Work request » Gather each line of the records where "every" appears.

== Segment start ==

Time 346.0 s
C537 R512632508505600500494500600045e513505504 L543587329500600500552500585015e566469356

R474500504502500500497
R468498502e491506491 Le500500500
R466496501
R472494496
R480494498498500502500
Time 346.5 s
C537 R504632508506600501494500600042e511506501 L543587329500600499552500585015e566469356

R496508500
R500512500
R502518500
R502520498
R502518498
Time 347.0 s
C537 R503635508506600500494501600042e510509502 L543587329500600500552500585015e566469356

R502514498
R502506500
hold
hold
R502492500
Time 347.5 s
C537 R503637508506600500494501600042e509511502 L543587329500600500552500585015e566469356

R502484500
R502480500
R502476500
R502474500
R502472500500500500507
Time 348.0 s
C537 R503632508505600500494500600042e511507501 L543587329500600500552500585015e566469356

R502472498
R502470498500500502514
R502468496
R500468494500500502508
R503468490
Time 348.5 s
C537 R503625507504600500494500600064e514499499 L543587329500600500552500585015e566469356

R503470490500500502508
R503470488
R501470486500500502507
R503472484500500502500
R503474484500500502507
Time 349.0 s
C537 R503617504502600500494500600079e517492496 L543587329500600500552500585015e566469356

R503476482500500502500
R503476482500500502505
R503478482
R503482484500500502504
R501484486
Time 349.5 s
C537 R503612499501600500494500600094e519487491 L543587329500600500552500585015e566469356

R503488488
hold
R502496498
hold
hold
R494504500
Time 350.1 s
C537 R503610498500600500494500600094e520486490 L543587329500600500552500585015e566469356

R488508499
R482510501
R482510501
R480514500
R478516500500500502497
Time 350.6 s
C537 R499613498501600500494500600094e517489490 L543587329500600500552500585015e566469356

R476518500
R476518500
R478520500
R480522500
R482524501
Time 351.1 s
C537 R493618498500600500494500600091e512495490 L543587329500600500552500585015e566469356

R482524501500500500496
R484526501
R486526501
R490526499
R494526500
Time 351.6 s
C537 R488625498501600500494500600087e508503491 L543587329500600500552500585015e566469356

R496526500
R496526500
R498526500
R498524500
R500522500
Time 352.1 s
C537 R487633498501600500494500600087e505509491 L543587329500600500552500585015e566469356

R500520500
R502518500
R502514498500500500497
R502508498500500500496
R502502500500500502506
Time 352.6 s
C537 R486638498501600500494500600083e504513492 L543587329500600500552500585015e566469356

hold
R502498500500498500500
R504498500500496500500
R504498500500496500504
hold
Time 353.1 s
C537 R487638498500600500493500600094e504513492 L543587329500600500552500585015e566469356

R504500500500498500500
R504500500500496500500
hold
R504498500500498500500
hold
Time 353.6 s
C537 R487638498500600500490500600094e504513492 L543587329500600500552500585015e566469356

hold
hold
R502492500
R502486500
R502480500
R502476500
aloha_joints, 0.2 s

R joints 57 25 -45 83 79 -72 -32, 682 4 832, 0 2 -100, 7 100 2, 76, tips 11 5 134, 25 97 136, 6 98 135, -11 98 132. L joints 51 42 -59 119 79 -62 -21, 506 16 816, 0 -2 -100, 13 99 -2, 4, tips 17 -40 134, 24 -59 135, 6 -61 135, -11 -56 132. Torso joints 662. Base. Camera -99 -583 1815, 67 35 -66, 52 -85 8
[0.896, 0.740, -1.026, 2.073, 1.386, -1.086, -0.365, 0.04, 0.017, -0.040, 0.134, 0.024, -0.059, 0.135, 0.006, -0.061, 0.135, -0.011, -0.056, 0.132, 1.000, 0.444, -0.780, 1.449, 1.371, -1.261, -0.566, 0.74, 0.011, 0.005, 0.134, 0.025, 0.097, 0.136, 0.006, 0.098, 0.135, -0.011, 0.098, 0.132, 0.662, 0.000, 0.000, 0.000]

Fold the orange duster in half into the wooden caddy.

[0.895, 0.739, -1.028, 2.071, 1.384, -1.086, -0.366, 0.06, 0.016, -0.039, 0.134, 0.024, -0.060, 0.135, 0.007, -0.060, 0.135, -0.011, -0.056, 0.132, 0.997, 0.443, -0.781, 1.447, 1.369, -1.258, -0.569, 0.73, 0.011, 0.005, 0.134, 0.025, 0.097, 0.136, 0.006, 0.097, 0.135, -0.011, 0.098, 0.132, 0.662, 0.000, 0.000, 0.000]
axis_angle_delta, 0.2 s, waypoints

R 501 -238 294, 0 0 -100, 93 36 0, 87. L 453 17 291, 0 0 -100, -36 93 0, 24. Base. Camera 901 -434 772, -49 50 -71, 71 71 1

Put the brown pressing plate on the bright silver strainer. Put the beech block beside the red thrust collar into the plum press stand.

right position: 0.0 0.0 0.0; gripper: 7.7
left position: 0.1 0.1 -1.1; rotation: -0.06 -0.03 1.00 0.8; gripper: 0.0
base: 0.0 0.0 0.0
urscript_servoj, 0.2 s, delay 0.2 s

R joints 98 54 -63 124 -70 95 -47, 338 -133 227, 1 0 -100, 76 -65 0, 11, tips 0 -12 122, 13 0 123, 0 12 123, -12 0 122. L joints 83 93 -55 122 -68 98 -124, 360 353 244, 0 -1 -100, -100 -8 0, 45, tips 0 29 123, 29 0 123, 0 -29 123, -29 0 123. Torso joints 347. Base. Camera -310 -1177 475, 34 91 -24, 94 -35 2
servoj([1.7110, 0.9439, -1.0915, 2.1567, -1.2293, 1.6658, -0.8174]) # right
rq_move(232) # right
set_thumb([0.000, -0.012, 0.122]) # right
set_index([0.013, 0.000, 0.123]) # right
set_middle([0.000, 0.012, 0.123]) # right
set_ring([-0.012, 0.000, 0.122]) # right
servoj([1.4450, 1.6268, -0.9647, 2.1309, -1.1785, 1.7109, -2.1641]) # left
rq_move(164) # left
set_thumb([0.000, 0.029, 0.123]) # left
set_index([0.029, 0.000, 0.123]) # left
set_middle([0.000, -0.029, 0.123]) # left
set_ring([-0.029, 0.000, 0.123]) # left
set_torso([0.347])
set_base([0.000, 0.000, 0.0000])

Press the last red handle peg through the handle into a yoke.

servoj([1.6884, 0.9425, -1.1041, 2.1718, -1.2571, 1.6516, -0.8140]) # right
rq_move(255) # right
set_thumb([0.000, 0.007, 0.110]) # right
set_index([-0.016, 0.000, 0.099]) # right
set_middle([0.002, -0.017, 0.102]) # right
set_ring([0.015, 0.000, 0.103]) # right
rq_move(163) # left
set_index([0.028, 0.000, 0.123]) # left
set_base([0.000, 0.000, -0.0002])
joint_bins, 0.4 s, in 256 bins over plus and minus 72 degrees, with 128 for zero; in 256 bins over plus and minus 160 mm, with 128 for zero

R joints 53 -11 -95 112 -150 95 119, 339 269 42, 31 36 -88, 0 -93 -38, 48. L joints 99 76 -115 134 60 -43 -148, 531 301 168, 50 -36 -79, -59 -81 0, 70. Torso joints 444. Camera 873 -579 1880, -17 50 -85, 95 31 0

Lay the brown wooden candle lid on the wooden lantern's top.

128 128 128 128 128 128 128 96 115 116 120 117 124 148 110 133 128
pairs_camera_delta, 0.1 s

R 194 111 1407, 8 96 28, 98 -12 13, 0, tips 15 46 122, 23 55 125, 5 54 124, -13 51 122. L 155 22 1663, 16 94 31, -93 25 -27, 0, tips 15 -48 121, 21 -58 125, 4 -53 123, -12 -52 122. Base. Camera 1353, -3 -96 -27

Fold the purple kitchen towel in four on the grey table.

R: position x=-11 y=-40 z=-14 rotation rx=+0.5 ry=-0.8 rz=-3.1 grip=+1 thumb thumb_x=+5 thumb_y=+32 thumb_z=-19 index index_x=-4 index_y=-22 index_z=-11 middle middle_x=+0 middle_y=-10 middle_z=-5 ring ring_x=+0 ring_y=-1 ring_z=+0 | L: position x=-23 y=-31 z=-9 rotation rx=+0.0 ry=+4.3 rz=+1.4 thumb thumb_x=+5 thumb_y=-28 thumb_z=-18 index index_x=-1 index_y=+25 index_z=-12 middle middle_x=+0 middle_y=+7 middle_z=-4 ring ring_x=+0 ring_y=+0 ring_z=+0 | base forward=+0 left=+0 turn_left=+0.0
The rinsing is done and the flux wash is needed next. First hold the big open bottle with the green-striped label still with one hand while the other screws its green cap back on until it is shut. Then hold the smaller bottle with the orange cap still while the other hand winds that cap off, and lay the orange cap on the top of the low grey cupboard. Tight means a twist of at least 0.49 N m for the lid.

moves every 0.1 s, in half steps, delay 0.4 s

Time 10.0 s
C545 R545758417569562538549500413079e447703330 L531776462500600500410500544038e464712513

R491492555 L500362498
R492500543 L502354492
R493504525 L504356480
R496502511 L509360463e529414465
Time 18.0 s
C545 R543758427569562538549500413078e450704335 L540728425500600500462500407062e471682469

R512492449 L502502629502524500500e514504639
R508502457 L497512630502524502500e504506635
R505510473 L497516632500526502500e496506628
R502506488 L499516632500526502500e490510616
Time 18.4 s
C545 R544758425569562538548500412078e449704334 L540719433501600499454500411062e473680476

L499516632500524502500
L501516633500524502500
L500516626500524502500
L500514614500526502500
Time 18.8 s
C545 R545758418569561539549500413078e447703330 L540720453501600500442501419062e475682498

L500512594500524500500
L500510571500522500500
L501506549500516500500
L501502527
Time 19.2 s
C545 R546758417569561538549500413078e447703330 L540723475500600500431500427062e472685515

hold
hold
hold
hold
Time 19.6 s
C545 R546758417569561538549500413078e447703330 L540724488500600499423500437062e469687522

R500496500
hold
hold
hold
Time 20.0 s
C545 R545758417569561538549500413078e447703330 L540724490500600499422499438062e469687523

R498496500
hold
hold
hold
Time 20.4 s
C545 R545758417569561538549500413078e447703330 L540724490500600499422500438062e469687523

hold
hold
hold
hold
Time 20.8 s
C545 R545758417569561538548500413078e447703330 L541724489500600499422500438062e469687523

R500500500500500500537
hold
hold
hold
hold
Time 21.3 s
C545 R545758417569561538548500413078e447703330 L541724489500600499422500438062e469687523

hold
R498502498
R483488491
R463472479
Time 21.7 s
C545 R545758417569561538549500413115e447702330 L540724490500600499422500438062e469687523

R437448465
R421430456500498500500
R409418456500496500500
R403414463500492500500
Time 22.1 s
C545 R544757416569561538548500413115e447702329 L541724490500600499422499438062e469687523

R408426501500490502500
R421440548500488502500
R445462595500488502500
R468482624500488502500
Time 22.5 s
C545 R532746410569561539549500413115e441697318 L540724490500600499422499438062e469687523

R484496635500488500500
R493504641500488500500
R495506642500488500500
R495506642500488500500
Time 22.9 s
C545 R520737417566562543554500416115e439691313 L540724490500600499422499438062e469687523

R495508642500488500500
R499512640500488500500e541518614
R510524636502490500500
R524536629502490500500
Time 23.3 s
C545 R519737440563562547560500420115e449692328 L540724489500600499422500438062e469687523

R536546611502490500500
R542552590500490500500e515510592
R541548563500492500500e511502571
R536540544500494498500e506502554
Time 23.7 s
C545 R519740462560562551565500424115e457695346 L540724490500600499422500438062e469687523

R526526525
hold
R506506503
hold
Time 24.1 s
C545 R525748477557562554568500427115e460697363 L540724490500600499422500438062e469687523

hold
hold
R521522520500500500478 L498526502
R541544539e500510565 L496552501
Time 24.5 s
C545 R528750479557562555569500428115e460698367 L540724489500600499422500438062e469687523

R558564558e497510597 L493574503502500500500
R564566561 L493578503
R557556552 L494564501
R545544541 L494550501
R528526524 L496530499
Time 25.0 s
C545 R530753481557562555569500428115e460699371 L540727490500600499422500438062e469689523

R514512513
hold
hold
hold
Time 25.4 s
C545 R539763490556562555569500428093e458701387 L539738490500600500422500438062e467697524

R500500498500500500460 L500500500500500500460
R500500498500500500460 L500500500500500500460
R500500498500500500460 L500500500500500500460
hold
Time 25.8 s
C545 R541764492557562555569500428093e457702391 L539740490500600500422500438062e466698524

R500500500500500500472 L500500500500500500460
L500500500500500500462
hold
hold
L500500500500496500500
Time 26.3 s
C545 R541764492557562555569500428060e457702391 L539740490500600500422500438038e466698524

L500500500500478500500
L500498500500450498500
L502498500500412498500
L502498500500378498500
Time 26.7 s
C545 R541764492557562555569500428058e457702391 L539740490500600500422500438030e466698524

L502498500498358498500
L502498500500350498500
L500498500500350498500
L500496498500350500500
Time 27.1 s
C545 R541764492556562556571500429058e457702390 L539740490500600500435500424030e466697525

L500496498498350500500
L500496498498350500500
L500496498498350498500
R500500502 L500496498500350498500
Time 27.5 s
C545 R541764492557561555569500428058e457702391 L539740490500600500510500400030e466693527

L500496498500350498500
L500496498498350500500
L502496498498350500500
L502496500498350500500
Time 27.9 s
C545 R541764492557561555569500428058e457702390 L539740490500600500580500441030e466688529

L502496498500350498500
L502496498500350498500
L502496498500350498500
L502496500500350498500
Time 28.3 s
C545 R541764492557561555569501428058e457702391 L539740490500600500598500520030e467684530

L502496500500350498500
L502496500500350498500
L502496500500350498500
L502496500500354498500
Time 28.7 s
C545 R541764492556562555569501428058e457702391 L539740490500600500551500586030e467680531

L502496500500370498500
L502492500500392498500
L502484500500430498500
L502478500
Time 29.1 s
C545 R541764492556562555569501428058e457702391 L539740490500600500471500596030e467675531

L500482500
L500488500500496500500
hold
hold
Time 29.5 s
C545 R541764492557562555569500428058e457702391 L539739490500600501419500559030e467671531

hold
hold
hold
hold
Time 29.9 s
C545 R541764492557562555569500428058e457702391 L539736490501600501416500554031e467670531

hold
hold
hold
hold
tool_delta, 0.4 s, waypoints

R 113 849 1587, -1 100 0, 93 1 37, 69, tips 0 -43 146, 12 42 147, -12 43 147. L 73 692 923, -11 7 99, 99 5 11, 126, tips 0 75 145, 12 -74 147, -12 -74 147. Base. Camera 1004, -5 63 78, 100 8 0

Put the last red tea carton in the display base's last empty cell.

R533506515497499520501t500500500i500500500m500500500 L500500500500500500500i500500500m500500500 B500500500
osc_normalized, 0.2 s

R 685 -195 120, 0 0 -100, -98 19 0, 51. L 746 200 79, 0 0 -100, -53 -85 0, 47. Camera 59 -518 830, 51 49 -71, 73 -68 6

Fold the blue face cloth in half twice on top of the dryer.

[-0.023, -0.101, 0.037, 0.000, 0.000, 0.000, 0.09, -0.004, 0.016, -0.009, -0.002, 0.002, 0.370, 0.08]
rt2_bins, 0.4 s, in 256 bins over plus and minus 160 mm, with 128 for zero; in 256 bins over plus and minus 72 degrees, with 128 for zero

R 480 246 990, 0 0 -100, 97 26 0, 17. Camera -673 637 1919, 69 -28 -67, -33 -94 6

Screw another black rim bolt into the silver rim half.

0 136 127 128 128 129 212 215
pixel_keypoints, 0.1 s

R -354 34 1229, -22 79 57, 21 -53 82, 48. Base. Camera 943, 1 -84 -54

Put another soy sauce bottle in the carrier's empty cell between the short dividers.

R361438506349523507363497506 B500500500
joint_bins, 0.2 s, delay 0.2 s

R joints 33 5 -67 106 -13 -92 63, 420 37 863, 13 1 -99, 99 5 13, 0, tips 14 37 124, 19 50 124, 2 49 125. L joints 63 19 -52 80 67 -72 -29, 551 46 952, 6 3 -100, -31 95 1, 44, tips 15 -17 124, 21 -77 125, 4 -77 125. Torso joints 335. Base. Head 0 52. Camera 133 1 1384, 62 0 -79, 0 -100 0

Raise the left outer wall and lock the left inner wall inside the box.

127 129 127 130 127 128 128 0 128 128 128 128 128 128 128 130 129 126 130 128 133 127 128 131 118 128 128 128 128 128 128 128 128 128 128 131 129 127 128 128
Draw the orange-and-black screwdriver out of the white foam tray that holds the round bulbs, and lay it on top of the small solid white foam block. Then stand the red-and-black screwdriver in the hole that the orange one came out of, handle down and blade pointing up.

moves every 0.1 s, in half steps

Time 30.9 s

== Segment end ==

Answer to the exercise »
moves every 0.1 s, in half steps, delay 0.4 s
moves every 0.1 s, in half steps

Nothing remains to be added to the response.